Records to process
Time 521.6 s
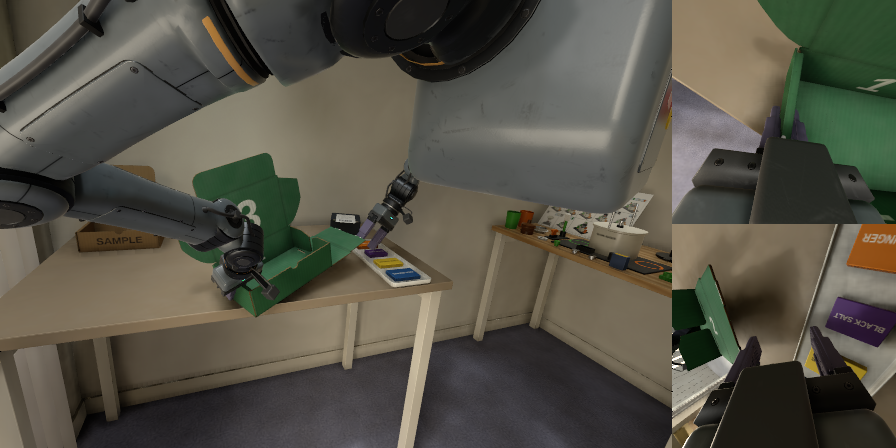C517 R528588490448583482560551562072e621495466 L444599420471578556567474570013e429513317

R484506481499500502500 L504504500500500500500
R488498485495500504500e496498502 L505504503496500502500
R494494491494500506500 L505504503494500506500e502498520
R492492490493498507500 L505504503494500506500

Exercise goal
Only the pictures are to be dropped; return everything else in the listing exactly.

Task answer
Time 521.6 s
C517 R528588490448583482560551562072e621495466 L444599420471578556567474570013e429513317

R484506481499500502500 L504504500500500500500
R488498485495500504500e496498502 L505504503496500502500
R494494491494500506500 L505504503494500506500e502498520
R492492490493498507500 L505504503494500506500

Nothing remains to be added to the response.